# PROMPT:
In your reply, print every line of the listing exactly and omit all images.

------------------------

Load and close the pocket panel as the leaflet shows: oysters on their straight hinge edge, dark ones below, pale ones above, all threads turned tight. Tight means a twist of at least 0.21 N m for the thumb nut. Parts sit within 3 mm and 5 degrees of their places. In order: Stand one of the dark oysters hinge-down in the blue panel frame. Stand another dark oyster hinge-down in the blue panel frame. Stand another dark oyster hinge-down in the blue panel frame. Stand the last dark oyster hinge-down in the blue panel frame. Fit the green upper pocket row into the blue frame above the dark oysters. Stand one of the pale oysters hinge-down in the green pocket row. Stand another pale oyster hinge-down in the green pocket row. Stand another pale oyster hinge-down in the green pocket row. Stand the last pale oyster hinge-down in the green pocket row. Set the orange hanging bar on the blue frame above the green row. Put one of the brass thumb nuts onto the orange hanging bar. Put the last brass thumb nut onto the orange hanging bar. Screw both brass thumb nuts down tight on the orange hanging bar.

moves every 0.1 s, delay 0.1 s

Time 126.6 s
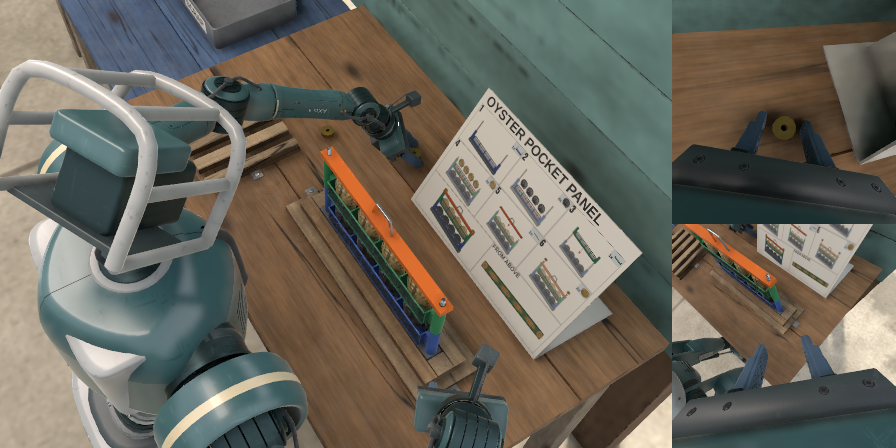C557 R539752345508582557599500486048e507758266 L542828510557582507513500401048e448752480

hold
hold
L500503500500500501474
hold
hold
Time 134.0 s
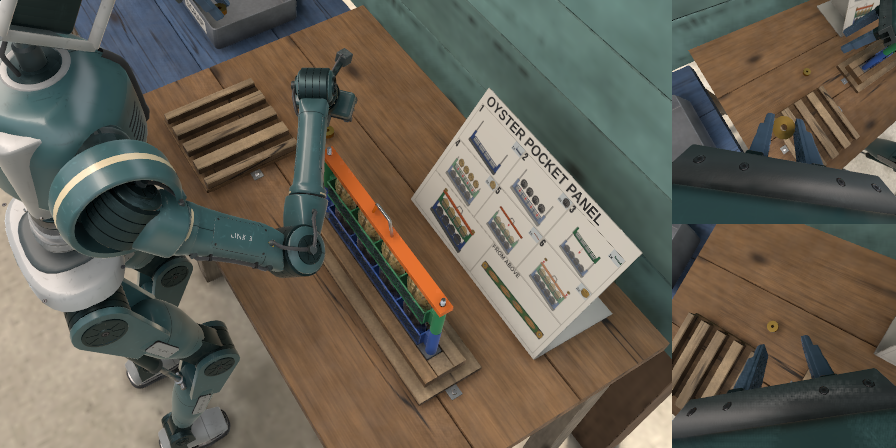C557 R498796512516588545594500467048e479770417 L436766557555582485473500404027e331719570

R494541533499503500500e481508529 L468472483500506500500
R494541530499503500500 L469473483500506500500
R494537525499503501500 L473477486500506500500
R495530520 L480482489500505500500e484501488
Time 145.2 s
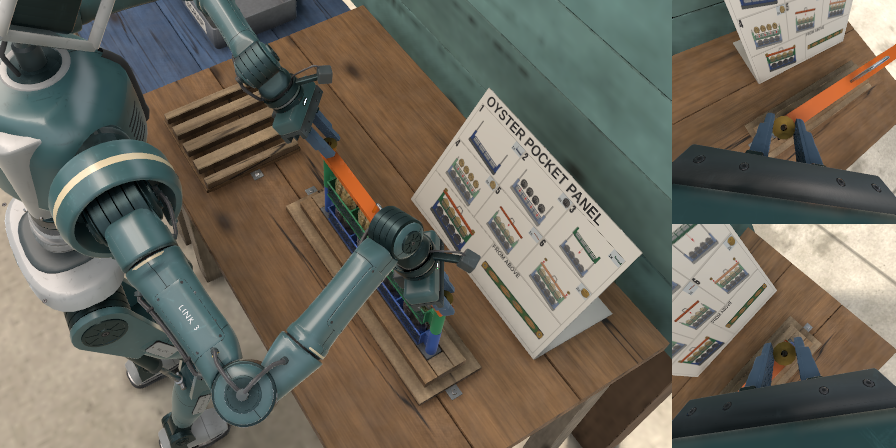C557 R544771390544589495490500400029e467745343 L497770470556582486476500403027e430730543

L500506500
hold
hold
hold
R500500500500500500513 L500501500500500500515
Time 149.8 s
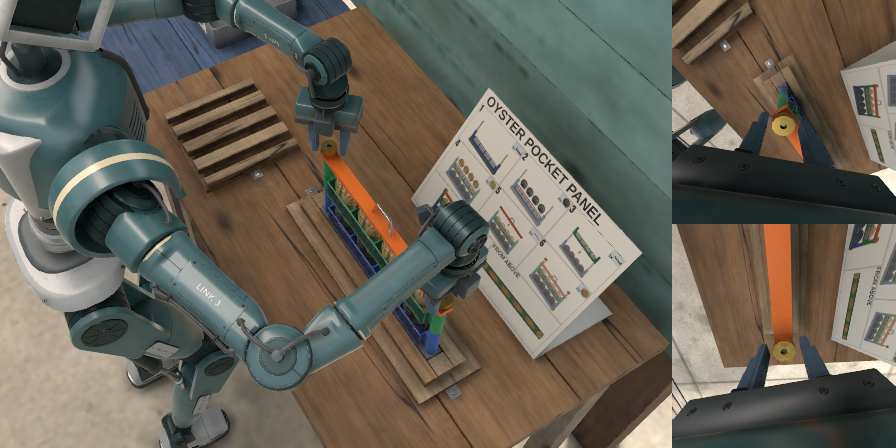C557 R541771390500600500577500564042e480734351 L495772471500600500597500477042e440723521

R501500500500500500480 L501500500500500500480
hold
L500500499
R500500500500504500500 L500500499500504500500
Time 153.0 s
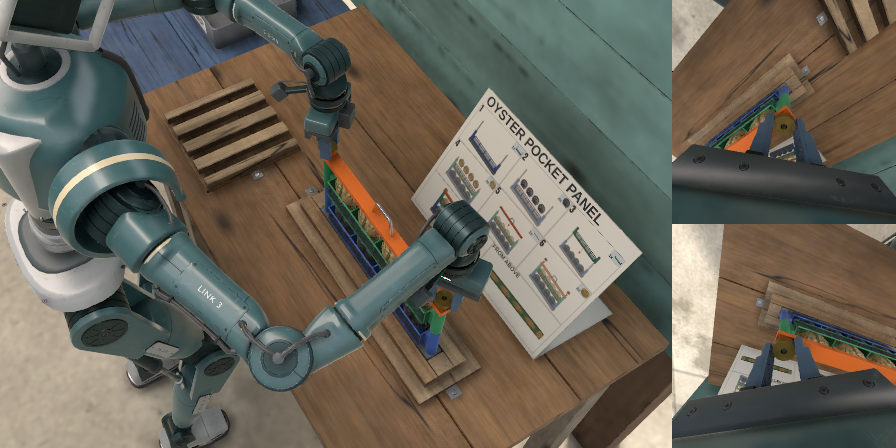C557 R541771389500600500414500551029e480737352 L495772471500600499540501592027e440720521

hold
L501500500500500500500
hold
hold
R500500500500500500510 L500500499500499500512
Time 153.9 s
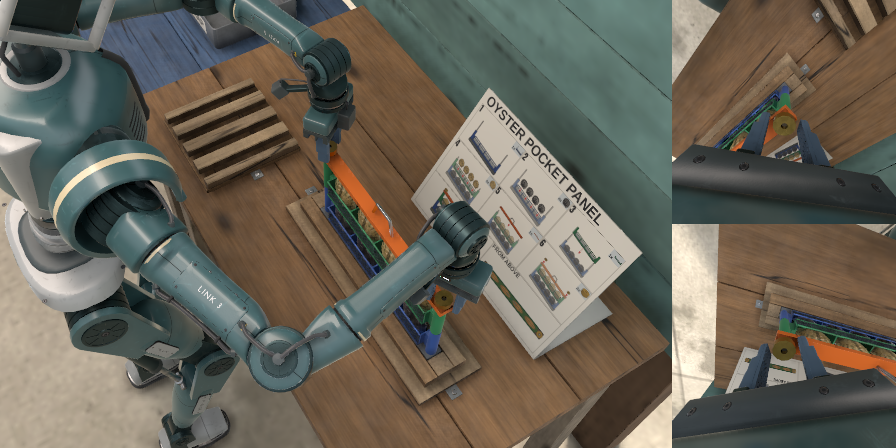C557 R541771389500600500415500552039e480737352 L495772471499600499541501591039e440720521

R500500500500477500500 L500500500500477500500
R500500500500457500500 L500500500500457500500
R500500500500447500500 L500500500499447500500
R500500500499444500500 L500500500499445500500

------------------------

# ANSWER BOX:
Load and close the pocket panel as the leaflet shows: oysters on their straight hinge edge, dark ones below, pale ones above, all threads turned tight. Tight means a twist of at least 0.21 N m for the thumb nut. Parts sit within 3 mm and 5 degrees of their places. In order: Stand one of the dark oysters hinge-down in the blue panel frame. Stand another dark oyster hinge-down in the blue panel frame. Stand another dark oyster hinge-down in the blue panel frame. Stand the last dark oyster hinge-down in the blue panel frame. Fit the green upper pocket row into the blue frame above the dark oysters. Stand one of the pale oysters hinge-down in the green pocket row. Stand another pale oyster hinge-down in the green pocket row. Stand another pale oyster hinge-down in the green pocket row. Stand the last pale oyster hinge-down in the green pocket row. Set the orange hanging bar on the blue frame above the green row. Put one of the brass thumb nuts onto the orange hanging bar. Put the last brass thumb nut onto the orange hanging bar. Screw both brass thumb nuts down tight on the orange hanging bar.

moves every 0.1 s, delay 0.1 s

Time 126.6 s
C557 R539752345508582557599500486048e507758266 L542828510557582507513500401048e448752480

hold
hold
L500503500500500501474
hold
hold
Time 134.0 s
C557 R498796512516588545594500467048e479770417 L436766557555582485473500404027e331719570

R494541533499503500500e481508529 L468472483500506500500
R494541530499503500500 L469473483500506500500
R494537525499503501500 L473477486500506500500
R495530520 L480482489500505500500e484501488
Time 145.2 s
C557 R544771390544589495490500400029e467745343 L497770470556582486476500403027e430730543

L500506500
hold
hold
hold
R500500500500500500513 L500501500500500500515
Time 149.8 s
C557 R541771390500600500577500564042e480734351 L495772471500600500597500477042e440723521

R501500500500500500480 L501500500500500500480
hold
L500500499
R500500500500504500500 L500500499500504500500
Time 153.0 s
C557 R541771389500600500414500551029e480737352 L495772471500600499540501592027e440720521

hold
L501500500500500500500
hold
hold
R500500500500500500510 L500500499500499500512
Time 153.9 s
C557 R541771389500600500415500552039e480737352 L495772471499600499541501591039e440720521

R500500500500477500500 L500500500500477500500
R500500500500457500500 L500500500500457500500
R500500500500447500500 L500500500499447500500
R500500500499444500500 L500500500499445500500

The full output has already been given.